Rollo May is one of the world's best-known psychiatrists, awarded the American Psychological Association's Gold Medal, recognizing the "grace, wit and style" of his books, which have repeatedly appeared on bestseller lists. This book contains a brilliant analysis of love and will as fundamental dimensions human existence and their historical perspective and current phenomenology.

In his book, the famous psychoanalyst and one of the leading representatives of the American existential school analyzes the complex psychological mechanism of creating works of art.
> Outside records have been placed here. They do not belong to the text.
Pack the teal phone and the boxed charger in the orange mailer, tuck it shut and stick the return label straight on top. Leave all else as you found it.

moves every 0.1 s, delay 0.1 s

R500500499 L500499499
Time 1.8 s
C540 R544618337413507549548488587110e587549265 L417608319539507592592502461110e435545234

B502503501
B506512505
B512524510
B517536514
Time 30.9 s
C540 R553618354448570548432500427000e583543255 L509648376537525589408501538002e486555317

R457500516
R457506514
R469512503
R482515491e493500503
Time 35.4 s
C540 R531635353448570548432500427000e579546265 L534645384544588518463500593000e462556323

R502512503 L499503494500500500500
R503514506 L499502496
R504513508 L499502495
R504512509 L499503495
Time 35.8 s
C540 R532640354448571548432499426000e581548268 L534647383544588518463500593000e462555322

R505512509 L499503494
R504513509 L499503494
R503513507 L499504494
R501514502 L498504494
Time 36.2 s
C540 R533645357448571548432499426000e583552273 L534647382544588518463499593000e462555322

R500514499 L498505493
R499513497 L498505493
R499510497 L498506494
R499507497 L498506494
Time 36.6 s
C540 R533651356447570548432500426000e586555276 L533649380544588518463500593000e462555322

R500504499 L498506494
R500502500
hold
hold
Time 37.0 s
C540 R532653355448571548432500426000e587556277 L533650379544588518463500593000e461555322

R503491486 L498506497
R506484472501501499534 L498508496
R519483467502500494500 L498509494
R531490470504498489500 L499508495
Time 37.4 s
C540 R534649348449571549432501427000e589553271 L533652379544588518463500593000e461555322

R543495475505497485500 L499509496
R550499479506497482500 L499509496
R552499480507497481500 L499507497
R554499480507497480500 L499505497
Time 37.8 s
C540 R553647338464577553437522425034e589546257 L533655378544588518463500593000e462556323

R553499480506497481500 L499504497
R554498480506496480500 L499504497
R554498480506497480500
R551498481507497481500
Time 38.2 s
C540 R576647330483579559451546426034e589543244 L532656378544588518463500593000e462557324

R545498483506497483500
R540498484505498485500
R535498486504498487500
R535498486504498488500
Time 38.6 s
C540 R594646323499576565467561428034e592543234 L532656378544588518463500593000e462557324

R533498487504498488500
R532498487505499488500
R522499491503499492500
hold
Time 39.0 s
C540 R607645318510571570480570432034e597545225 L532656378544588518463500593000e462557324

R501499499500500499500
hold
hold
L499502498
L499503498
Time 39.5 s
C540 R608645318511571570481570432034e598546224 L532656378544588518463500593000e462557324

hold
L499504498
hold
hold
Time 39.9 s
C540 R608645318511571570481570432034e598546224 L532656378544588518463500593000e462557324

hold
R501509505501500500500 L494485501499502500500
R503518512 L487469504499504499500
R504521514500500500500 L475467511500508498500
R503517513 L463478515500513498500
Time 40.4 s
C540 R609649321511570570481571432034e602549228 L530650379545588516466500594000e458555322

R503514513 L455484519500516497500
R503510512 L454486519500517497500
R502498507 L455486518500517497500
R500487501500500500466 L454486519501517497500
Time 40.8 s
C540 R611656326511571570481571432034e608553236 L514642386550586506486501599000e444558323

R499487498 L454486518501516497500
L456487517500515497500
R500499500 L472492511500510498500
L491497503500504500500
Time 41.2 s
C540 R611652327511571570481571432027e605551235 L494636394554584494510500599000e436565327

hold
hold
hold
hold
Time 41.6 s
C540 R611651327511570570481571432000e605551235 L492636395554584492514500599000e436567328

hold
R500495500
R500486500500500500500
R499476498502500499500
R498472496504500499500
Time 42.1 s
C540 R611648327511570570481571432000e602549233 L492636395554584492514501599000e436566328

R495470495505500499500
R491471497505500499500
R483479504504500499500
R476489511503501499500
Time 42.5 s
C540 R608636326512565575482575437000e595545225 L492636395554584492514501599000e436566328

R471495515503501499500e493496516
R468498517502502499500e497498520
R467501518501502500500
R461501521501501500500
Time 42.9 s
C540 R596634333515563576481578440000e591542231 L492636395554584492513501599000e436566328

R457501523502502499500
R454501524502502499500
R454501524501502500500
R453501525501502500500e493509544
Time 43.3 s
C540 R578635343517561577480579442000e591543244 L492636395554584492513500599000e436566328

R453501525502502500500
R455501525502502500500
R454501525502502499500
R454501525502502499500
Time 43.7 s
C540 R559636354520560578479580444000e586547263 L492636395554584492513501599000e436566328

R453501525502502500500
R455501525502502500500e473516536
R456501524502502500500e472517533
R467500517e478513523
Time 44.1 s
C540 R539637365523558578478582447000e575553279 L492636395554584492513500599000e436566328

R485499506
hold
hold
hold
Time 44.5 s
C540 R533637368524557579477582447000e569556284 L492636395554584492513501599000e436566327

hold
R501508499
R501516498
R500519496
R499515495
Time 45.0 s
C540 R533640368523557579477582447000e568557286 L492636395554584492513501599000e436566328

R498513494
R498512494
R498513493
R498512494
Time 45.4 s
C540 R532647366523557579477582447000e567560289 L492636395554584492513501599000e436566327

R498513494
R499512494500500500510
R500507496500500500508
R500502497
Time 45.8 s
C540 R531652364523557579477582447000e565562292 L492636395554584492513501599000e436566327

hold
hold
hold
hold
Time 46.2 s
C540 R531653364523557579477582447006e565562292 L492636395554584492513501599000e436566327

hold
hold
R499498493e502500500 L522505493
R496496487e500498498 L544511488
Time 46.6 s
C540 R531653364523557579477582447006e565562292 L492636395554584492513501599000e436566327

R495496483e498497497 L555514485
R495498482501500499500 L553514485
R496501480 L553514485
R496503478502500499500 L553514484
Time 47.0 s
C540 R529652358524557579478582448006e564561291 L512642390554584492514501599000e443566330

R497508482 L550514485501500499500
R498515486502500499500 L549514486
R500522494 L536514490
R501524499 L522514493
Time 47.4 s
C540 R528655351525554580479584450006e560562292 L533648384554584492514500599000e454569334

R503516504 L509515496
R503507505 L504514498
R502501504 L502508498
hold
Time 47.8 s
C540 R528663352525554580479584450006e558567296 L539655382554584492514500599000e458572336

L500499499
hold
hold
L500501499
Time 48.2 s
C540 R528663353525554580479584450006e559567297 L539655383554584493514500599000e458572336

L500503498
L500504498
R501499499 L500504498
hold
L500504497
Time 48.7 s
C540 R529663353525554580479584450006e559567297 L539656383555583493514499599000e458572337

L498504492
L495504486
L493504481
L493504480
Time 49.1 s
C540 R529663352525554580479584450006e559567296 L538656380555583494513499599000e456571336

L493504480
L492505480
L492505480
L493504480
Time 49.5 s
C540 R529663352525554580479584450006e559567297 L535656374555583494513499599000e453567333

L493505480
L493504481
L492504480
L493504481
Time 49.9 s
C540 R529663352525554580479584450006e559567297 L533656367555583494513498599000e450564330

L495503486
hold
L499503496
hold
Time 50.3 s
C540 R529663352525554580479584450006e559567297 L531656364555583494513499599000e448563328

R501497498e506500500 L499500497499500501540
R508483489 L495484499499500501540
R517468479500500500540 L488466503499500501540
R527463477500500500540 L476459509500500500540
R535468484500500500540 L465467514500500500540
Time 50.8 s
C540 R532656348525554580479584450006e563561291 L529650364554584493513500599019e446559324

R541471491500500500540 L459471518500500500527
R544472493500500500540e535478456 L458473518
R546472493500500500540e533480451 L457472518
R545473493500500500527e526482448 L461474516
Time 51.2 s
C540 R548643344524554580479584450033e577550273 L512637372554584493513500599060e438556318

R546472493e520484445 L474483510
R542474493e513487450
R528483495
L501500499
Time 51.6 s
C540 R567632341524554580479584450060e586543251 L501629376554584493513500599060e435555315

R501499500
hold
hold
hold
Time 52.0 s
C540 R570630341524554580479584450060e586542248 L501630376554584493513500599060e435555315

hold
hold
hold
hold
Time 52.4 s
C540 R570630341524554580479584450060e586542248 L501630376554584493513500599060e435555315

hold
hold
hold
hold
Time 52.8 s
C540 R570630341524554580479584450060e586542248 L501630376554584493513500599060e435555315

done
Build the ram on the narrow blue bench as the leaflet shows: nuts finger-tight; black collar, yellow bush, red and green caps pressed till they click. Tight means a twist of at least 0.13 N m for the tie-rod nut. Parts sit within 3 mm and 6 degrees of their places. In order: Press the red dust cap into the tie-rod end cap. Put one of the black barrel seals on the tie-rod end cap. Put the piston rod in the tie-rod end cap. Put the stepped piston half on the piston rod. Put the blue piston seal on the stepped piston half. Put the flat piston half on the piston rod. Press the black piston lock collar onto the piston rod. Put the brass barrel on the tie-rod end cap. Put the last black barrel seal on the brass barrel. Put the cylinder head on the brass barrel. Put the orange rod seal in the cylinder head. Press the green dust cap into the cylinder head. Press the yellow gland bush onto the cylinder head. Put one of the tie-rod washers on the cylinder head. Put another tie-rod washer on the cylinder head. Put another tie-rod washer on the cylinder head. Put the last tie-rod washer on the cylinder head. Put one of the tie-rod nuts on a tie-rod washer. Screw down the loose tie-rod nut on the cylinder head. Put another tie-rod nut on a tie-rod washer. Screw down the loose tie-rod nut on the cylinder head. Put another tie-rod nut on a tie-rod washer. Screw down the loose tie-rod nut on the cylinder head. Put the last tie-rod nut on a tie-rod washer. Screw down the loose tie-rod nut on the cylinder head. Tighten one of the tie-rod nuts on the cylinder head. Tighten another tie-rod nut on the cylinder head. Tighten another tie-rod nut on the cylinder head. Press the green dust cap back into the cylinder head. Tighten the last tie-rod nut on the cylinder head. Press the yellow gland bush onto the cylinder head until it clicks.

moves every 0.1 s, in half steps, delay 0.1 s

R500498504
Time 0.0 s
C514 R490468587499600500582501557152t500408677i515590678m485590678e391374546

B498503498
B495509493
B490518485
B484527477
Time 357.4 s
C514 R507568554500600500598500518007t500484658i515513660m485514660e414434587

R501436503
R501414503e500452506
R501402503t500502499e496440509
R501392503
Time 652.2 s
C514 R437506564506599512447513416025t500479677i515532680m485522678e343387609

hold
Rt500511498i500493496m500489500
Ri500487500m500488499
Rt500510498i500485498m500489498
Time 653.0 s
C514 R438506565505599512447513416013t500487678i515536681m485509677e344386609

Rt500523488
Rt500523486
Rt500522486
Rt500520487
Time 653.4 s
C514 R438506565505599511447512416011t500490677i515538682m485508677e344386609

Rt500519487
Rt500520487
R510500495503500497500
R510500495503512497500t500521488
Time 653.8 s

Desperate to find the meaning of life, people today resort to in various ways dull your consciousness of being - through withdrawal into apathy, mental insensitivity, in search of pleasure.
Others, especially young people, are choosing the terrible option of committing suicide, and such cases are becoming more and more common.

Written brilliantly literary language and addressed to a wide readership, the book by one of the leading representatives of existential psychology is dedicated to the search psychological roots aggression and violence, problems of good and evil, strength and powerlessness, guilt and responsibility.
The cover design uses René Magritte's painting "Titanic Days"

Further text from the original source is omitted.